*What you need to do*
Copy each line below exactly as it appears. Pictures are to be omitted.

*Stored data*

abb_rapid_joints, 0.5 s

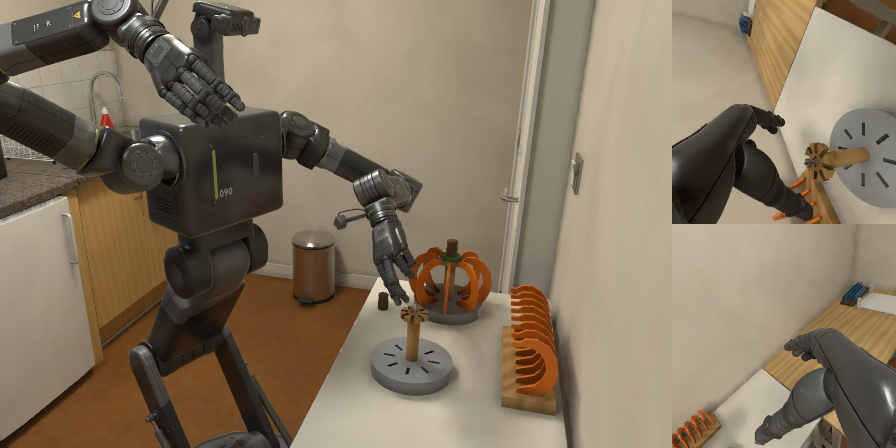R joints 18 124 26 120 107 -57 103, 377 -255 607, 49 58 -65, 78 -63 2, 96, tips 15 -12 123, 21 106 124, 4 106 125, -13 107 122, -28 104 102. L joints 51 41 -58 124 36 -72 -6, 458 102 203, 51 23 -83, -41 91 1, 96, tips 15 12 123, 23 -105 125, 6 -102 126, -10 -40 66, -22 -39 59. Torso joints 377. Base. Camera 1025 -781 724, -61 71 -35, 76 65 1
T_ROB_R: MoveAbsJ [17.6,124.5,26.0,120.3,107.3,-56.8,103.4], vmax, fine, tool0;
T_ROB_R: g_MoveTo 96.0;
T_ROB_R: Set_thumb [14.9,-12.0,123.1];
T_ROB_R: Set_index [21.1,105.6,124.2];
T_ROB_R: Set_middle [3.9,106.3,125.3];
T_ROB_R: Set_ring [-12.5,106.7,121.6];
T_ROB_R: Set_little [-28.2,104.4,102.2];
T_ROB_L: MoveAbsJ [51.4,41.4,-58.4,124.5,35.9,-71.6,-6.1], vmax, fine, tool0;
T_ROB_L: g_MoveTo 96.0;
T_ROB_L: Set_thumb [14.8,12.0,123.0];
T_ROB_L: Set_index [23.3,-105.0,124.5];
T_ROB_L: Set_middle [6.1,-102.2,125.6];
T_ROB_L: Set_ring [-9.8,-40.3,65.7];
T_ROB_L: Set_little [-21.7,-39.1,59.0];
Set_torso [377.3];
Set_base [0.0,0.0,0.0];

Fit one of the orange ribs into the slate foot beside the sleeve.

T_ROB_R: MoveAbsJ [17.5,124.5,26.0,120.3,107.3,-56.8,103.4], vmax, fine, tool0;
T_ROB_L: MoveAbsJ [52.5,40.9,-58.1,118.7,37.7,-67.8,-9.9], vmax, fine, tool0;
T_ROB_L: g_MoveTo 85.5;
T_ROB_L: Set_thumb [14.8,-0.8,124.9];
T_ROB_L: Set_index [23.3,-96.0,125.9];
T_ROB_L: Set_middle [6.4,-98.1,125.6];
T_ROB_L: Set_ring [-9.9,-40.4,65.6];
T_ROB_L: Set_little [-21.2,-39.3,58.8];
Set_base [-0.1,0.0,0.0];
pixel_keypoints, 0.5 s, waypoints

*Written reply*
abb_rapid_joints, 0.5 s

R joints 18 124 26 120 107 -57 103, 377 -255 607, 49 58 -65, 78 -63 2, 96, tips 15 -12 123, 21 106 124, 4 106 125, -13 107 122, -28 104 102. L joints 51 41 -58 124 36 -72 -6, 458 102 203, 51 23 -83, -41 91 1, 96, tips 15 12 123, 23 -105 125, 6 -102 126, -10 -40 66, -22 -39 59. Torso joints 377. Base. Camera 1025 -781 724, -61 71 -35, 76 65 1
T_ROB_R: MoveAbsJ [17.6,124.5,26.0,120.3,107.3,-56.8,103.4], vmax, fine, tool0;
T_ROB_R: g_MoveTo 96.0;
T_ROB_R: Set_thumb [14.9,-12.0,123.1];
T_ROB_R: Set_index [21.1,105.6,124.2];
T_ROB_R: Set_middle [3.9,106.3,125.3];
T_ROB_R: Set_ring [-12.5,106.7,121.6];
T_ROB_R: Set_little [-28.2,104.4,102.2];
T_ROB_L: MoveAbsJ [51.4,41.4,-58.4,124.5,35.9,-71.6,-6.1], vmax, fine, tool0;
T_ROB_L: g_MoveTo 96.0;
T_ROB_L: Set_thumb [14.8,12.0,123.0];
T_ROB_L: Set_index [23.3,-105.0,124.5];
T_ROB_L: Set_middle [6.1,-102.2,125.6];
T_ROB_L: Set_ring [-9.8,-40.3,65.7];
T_ROB_L: Set_little [-21.7,-39.1,59.0];
Set_torso [377.3];
Set_base [0.0,0.0,0.0];

Fit one of the orange ribs into the slate foot beside the sleeve.

T_ROB_R: MoveAbsJ [17.5,124.5,26.0,120.3,107.3,-56.8,103.4], vmax, fine, tool0;
T_ROB_L: MoveAbsJ [52.5,40.9,-58.1,118.7,37.7,-67.8,-9.9], vmax, fine, tool0;
T_ROB_L: g_MoveTo 85.5;
T_ROB_L: Set_thumb [14.8,-0.8,124.9];
T_ROB_L: Set_index [23.3,-96.0,125.9];
T_ROB_L: Set_middle [6.4,-98.1,125.6];
T_ROB_L: Set_ring [-9.9,-40.4,65.6];
T_ROB_L: Set_little [-21.2,-39.3,58.8];
Set_base [-0.1,0.0,0.0];
pixel_keypoints, 0.5 s, waypoints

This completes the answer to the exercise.